8. Comparison of the Estimated UCS with Other Empirical Methods

The obtained UCS from the triaxial test is also compared with other empirical methods (the 28 methods listed in Table 1) and the earlier-mentioned ANN method. The input data for the calculation using empirical methods are presented in Table 3. Results of the calculations from 28 empirical and ANN methods compared to the results from the triaxial test are presented in Figure 15, Figure 16 and Figure 17.
Based on the calculation results and the comparison, the following comments can be made:
  • There is a large variety in the results from empirical methods. Most of the empirical methods underestimate the UCS. Results from most of the methods were less than 75% of the “True-UCS”, and some methods even provided a negative value—meaning tension. These poor results are considered as not acceptable. The reason for such poor results may be that each empirical method may have certain limitations of the database and applicable range;
  • It seems that method (1) proposed by Tuğrul and Zarif [9] is able to give reasonable estimates for all three samples;
  • Some other correlations in Table 2 were randomly tested and it is interesting to find that the equation proposed by Sharma and Singh [25] gives good estimates for all three samples (within ±15% of deviation), even though the study by Sharma and Singh did not cover granitic rock.
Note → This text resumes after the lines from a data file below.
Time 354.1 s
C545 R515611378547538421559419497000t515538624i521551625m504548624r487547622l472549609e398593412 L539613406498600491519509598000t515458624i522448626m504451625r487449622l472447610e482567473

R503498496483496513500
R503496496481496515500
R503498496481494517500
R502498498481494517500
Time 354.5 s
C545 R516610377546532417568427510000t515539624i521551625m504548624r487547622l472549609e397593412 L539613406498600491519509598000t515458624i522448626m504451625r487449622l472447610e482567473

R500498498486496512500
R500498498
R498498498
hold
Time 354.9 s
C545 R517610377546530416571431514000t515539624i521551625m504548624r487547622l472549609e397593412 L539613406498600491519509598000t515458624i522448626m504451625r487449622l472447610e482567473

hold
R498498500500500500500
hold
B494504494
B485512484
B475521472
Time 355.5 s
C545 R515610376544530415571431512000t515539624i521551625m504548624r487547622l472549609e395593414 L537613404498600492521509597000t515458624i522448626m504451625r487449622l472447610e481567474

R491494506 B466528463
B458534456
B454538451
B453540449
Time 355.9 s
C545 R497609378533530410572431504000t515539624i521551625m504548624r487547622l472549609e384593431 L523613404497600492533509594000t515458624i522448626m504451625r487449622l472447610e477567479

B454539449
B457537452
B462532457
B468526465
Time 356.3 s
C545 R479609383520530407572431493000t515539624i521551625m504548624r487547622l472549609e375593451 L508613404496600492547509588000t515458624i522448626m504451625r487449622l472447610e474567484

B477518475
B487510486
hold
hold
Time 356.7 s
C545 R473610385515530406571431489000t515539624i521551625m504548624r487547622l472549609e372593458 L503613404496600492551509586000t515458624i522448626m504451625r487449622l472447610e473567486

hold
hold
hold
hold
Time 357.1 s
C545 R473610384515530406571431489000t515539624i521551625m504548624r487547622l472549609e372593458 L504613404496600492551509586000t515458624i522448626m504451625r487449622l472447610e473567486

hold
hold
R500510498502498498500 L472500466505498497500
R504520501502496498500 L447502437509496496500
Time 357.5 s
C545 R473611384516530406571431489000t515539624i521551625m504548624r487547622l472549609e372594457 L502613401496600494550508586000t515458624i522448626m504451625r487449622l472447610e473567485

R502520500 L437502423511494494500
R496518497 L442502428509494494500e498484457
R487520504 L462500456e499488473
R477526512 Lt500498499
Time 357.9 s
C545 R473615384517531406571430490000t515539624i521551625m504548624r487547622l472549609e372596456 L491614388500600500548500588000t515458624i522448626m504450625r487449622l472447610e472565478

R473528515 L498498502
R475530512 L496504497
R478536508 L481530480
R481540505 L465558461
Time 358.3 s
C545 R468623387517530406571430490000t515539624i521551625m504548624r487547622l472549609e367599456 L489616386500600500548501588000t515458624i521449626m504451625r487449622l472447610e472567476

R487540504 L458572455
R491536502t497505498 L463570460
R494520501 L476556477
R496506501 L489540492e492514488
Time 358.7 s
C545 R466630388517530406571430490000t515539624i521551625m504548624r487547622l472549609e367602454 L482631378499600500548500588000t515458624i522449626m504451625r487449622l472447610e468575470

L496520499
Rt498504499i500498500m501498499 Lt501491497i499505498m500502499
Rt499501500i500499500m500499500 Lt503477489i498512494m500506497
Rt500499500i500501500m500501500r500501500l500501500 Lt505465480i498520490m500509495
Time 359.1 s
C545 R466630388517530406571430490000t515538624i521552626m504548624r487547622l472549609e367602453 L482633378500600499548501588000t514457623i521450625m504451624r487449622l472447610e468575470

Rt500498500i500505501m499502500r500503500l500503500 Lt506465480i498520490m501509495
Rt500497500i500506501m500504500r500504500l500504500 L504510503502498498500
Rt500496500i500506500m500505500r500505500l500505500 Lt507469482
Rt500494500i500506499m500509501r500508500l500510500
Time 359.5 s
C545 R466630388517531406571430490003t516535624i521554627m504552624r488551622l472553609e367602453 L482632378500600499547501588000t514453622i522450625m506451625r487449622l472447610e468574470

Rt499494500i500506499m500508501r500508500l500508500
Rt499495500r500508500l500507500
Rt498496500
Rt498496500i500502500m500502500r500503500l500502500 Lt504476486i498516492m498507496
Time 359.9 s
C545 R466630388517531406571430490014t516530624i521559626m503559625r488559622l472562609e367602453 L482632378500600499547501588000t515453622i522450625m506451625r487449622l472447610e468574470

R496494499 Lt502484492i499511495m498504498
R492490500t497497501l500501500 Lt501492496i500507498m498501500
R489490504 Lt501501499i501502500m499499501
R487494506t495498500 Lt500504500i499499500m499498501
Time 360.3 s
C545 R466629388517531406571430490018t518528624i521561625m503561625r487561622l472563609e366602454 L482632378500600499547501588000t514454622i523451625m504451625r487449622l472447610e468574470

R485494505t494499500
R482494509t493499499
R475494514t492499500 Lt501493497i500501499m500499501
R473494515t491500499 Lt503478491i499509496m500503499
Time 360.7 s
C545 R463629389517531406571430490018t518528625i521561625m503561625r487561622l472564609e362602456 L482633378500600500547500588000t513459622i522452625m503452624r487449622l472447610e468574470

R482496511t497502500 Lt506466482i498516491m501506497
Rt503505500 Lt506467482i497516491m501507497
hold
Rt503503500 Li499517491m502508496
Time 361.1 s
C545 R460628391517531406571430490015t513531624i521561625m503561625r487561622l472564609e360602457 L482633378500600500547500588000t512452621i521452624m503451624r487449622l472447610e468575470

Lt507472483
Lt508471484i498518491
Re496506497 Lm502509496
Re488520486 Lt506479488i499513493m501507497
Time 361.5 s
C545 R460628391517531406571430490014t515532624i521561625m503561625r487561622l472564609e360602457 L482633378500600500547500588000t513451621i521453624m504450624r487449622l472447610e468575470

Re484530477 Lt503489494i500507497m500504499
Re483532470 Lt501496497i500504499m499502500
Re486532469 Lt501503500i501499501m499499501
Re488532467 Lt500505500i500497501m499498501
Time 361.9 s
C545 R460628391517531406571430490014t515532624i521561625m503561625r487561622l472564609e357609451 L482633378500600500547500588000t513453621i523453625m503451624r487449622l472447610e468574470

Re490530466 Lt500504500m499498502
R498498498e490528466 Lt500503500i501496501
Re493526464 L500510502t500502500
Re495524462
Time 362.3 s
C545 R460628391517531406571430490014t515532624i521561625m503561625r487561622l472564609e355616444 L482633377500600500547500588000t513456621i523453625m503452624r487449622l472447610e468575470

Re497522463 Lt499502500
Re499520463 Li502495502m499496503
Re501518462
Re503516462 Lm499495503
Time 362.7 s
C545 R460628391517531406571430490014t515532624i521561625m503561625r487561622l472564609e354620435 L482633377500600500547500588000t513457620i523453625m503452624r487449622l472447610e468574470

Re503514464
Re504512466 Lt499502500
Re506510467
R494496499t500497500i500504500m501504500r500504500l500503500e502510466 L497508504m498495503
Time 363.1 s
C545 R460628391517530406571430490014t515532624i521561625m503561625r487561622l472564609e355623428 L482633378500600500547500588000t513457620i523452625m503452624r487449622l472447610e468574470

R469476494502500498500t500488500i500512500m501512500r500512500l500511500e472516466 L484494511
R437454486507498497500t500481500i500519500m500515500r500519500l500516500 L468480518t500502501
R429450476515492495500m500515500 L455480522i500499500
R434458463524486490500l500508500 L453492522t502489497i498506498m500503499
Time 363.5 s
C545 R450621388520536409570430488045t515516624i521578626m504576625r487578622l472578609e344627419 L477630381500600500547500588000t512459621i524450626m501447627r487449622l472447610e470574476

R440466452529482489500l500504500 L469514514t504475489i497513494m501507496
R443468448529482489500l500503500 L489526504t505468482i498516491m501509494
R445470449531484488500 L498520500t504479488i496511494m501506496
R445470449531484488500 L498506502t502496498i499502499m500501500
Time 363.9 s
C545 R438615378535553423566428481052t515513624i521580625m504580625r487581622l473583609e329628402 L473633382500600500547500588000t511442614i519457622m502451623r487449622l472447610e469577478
Unfortunately, there are only three samples in our study so we are not able to comment more on this method other than that our granite samples also support Sharma and Singh’s proposed equation;
  • It is not clear in the empirical and ANN methods if their estimated UCS is corresponding to a 50 mm core or other core diameters. It is assumed in this paper that the empirical and ANN methods estimate UCS with a 50-millimeter core diameter;
  • The results from method (1) are relatively good for all three samples. The level of error between the results from this method and the “True-UCS” is approximately 15%, which is an accuracy considered acceptable for empirical methods;
  • The error between the “Estimated-UCS” based on triaxial tests and the “True-UCS” is within 15% for all tests in this study. With the linear fitting equation, the error is from 9.5 to 13.4%; with the parabolic fitting equation, the error is from −0.2 to 2.3%; and with the Hoek–Brown criterion equation, the error is from 1.7 to 4.8%. The non-linear fitting equations provided much more accurate results than the linear fitting equation in this particular test dataset.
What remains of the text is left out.